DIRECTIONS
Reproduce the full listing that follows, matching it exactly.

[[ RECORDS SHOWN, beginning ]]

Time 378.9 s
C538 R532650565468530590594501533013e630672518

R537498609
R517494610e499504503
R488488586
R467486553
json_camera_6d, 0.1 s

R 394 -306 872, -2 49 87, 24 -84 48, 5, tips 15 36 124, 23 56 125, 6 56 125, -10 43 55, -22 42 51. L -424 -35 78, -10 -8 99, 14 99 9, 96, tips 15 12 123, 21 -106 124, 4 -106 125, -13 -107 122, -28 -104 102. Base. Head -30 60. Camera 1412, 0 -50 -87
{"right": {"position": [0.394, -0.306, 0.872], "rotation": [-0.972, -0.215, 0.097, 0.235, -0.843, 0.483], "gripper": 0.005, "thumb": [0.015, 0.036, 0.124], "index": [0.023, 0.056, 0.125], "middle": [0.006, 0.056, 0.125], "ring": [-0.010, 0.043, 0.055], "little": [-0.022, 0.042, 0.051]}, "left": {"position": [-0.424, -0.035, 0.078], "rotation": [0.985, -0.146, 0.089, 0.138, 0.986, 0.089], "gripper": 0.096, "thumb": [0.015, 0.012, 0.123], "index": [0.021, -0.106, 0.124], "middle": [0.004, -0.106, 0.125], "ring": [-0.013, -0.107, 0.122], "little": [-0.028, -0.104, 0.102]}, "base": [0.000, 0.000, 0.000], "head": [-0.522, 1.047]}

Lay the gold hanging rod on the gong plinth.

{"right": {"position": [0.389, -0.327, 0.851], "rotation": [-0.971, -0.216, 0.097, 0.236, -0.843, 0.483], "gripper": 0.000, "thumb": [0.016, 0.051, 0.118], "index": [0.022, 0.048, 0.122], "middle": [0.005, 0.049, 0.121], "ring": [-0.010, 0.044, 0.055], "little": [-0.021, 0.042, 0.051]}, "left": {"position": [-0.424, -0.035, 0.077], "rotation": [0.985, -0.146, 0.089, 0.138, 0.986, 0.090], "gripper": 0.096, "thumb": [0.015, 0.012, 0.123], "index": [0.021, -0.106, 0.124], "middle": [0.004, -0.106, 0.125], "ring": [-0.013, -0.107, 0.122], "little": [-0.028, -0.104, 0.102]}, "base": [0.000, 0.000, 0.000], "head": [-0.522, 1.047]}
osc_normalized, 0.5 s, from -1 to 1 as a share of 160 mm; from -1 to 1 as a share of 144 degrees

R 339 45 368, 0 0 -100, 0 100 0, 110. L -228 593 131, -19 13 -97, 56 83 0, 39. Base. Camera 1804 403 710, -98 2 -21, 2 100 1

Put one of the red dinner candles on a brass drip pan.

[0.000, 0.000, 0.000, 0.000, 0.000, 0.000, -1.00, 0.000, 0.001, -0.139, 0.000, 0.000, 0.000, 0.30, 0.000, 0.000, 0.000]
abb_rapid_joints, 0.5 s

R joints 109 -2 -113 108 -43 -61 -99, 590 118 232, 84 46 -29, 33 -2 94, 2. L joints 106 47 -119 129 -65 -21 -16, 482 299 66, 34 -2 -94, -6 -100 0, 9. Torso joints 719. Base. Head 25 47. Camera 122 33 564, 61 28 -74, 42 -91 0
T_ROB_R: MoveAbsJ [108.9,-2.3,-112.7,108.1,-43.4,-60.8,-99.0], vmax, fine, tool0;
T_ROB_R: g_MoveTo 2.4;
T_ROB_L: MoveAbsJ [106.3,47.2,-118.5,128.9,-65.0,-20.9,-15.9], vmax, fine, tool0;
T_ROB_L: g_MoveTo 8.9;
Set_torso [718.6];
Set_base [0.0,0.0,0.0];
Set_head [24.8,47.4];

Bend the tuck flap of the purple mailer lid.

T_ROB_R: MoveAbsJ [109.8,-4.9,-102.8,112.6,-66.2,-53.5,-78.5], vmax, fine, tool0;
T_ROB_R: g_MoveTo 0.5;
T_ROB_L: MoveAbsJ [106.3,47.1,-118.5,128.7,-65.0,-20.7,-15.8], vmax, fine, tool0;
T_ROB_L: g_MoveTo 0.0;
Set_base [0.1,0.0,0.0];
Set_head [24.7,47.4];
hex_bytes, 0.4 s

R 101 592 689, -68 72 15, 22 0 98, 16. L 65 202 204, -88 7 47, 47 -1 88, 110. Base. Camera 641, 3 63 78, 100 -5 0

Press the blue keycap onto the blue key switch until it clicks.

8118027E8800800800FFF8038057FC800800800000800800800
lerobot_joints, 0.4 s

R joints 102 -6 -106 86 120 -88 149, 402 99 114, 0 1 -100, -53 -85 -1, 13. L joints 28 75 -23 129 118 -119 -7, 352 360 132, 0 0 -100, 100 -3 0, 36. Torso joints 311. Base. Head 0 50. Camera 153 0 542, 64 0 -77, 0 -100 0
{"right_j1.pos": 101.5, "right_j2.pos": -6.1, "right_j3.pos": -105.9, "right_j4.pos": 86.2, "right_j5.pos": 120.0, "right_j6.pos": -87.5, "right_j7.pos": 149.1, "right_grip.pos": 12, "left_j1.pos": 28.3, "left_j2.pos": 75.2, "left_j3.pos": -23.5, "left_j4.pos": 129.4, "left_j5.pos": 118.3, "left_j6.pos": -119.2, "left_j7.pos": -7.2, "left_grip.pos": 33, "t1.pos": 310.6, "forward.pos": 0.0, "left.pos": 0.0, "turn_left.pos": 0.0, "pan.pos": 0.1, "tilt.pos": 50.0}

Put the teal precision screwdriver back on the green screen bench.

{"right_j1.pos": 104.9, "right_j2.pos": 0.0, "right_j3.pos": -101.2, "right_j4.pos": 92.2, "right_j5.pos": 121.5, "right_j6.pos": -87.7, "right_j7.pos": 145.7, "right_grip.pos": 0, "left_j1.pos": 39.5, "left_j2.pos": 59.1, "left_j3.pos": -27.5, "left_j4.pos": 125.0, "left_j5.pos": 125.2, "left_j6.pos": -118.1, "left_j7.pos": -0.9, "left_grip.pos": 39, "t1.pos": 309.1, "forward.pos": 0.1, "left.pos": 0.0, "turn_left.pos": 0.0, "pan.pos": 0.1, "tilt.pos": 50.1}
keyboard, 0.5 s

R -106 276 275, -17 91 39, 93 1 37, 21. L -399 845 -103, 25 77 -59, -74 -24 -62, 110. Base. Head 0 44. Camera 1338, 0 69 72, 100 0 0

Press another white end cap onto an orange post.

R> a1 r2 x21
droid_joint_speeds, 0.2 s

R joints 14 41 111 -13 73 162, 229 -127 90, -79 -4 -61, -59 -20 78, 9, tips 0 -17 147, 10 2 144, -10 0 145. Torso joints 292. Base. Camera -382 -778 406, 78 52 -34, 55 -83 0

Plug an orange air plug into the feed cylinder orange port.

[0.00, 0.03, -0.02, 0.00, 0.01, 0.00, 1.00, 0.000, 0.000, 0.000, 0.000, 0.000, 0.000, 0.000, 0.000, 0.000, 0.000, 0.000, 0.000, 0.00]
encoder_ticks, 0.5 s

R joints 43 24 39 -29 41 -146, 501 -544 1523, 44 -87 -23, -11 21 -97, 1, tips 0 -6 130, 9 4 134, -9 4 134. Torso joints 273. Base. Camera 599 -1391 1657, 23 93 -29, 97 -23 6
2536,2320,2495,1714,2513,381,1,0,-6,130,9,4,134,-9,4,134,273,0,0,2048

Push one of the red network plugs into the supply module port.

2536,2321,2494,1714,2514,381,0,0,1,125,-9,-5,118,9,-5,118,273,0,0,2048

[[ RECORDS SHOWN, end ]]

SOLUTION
Time 378.9 s
C538 R532650565468530590594501533013e630672518

R537498609
R517494610e499504503
R488488586
R467486553
json_camera_6d, 0.1 s

R 394 -306 872, -2 49 87, 24 -84 48, 5, tips 15 36 124, 23 56 125, 6 56 125, -10 43 55, -22 42 51. L -424 -35 78, -10 -8 99, 14 99 9, 96, tips 15 12 123, 21 -106 124, 4 -106 125, -13 -107 122, -28 -104 102. Base. Head -30 60. Camera 1412, 0 -50 -87
{"right": {"position": [0.394, -0.306, 0.872], "rotation": [-0.972, -0.215, 0.097, 0.235, -0.843, 0.483], "gripper": 0.005, "thumb": [0.015, 0.036, 0.124], "index": [0.023, 0.056, 0.125], "middle": [0.006, 0.056, 0.125], "ring": [-0.010, 0.043, 0.055], "little": [-0.022, 0.042, 0.051]}, "left": {"position": [-0.424, -0.035, 0.078], "rotation": [0.985, -0.146, 0.089, 0.138, 0.986, 0.089], "gripper": 0.096, "thumb": [0.015, 0.012, 0.123], "index": [0.021, -0.106, 0.124], "middle": [0.004, -0.106, 0.125], "ring": [-0.013, -0.107, 0.122], "little": [-0.028, -0.104, 0.102]}, "base": [0.000, 0.000, 0.000], "head": [-0.522, 1.047]}

Lay the gold hanging rod on the gong plinth.

{"right": {"position": [0.389, -0.327, 0.851], "rotation": [-0.971, -0.216, 0.097, 0.236, -0.843, 0.483], "gripper": 0.000, "thumb": [0.016, 0.051, 0.118], "index": [0.022, 0.048, 0.122], "middle": [0.005, 0.049, 0.121], "ring": [-0.010, 0.044, 0.055], "little": [-0.021, 0.042, 0.051]}, "left": {"position": [-0.424, -0.035, 0.077], "rotation": [0.985, -0.146, 0.089, 0.138, 0.986, 0.090], "gripper": 0.096, "thumb": [0.015, 0.012, 0.123], "index": [0.021, -0.106, 0.124], "middle": [0.004, -0.106, 0.125], "ring": [-0.013, -0.107, 0.122], "little": [-0.028, -0.104, 0.102]}, "base": [0.000, 0.000, 0.000], "head": [-0.522, 1.047]}
osc_normalized, 0.5 s, from -1 to 1 as a share of 160 mm; from -1 to 1 as a share of 144 degrees

R 339 45 368, 0 0 -100, 0 100 0, 110. L -228 593 131, -19 13 -97, 56 83 0, 39. Base. Camera 1804 403 710, -98 2 -21, 2 100 1

Put one of the red dinner candles on a brass drip pan.

[0.000, 0.000, 0.000, 0.000, 0.000, 0.000, -1.00, 0.000, 0.001, -0.139, 0.000, 0.000, 0.000, 0.30, 0.000, 0.000, 0.000]
abb_rapid_joints, 0.5 s

R joints 109 -2 -113 108 -43 -61 -99, 590 118 232, 84 46 -29, 33 -2 94, 2. L joints 106 47 -119 129 -65 -21 -16, 482 299 66, 34 -2 -94, -6 -100 0, 9. Torso joints 719. Base. Head 25 47. Camera 122 33 564, 61 28 -74, 42 -91 0
T_ROB_R: MoveAbsJ [108.9,-2.3,-112.7,108.1,-43.4,-60.8,-99.0], vmax, fine, tool0;
T_ROB_R: g_MoveTo 2.4;
T_ROB_L: MoveAbsJ [106.3,47.2,-118.5,128.9,-65.0,-20.9,-15.9], vmax, fine, tool0;
T_ROB_L: g_MoveTo 8.9;
Set_torso [718.6];
Set_base [0.0,0.0,0.0];
Set_head [24.8,47.4];

Bend the tuck flap of the purple mailer lid.

T_ROB_R: MoveAbsJ [109.8,-4.9,-102.8,112.6,-66.2,-53.5,-78.5], vmax, fine, tool0;
T_ROB_R: g_MoveTo 0.5;
T_ROB_L: MoveAbsJ [106.3,47.1,-118.5,128.7,-65.0,-20.7,-15.8], vmax, fine, tool0;
T_ROB_L: g_MoveTo 0.0;
Set_base [0.1,0.0,0.0];
Set_head [24.7,47.4];
hex_bytes, 0.4 s

R 101 592 689, -68 72 15, 22 0 98, 16. L 65 202 204, -88 7 47, 47 -1 88, 110. Base. Camera 641, 3 63 78, 100 -5 0

Press the blue keycap onto the blue key switch until it clicks.

8118027E8800800800FFF8038057FC800800800000800800800
lerobot_joints, 0.4 s

R joints 102 -6 -106 86 120 -88 149, 402 99 114, 0 1 -100, -53 -85 -1, 13. L joints 28 75 -23 129 118 -119 -7, 352 360 132, 0 0 -100, 100 -3 0, 36. Torso joints 311. Base. Head 0 50. Camera 153 0 542, 64 0 -77, 0 -100 0
{"right_j1.pos": 101.5, "right_j2.pos": -6.1, "right_j3.pos": -105.9, "right_j4.pos": 86.2, "right_j5.pos": 120.0, "right_j6.pos": -87.5, "right_j7.pos": 149.1, "right_grip.pos": 12, "left_j1.pos": 28.3, "left_j2.pos": 75.2, "left_j3.pos": -23.5, "left_j4.pos": 129.4, "left_j5.pos": 118.3, "left_j6.pos": -119.2, "left_j7.pos": -7.2, "left_grip.pos": 33, "t1.pos": 310.6, "forward.pos": 0.0, "left.pos": 0.0, "turn_left.pos": 0.0, "pan.pos": 0.1, "tilt.pos": 50.0}

Put the teal precision screwdriver back on the green screen bench.

{"right_j1.pos": 104.9, "right_j2.pos": 0.0, "right_j3.pos": -101.2, "right_j4.pos": 92.2, "right_j5.pos": 121.5, "right_j6.pos": -87.7, "right_j7.pos": 145.7, "right_grip.pos": 0, "left_j1.pos": 39.5, "left_j2.pos": 59.1, "left_j3.pos": -27.5, "left_j4.pos": 125.0, "left_j5.pos": 125.2, "left_j6.pos": -118.1, "left_j7.pos": -0.9, "left_grip.pos": 39, "t1.pos": 309.1, "forward.pos": 0.1, "left.pos": 0.0, "turn_left.pos": 0.0, "pan.pos": 0.1, "tilt.pos": 50.1}
keyboard, 0.5 s

R -106 276 275, -17 91 39, 93 1 37, 21. L -399 845 -103, 25 77 -59, -74 -24 -62, 110. Base. Head 0 44. Camera 1338, 0 69 72, 100 0 0

Press another white end cap onto an orange post.

R> a1 r2 x21
droid_joint_speeds, 0.2 s

R joints 14 41 111 -13 73 162, 229 -127 90, -79 -4 -61, -59 -20 78, 9, tips 0 -17 147, 10 2 144, -10 0 145. Torso joints 292. Base. Camera -382 -778 406, 78 52 -34, 55 -83 0

Plug an orange air plug into the feed cylinder orange port.

[0.00, 0.03, -0.02, 0.00, 0.01, 0.00, 1.00, 0.000, 0.000, 0.000, 0.000, 0.000, 0.000, 0.000, 0.000, 0.000, 0.000, 0.000, 0.000, 0.00]
encoder_ticks, 0.5 s

R joints 43 24 39 -29 41 -146, 501 -544 1523, 44 -87 -23, -11 21 -97, 1, tips 0 -6 130, 9 4 134, -9 4 134. Torso joints 273. Base. Camera 599 -1391 1657, 23 93 -29, 97 -23 6
2536,2320,2495,1714,2513,381,1,0,-6,130,9,4,134,-9,4,134,273,0,0,2048

Push one of the red network plugs into the supply module port.

2536,2321,2494,1714,2514,381,0,0,1,125,-9,-5,118,9,-5,118,273,0,0,2048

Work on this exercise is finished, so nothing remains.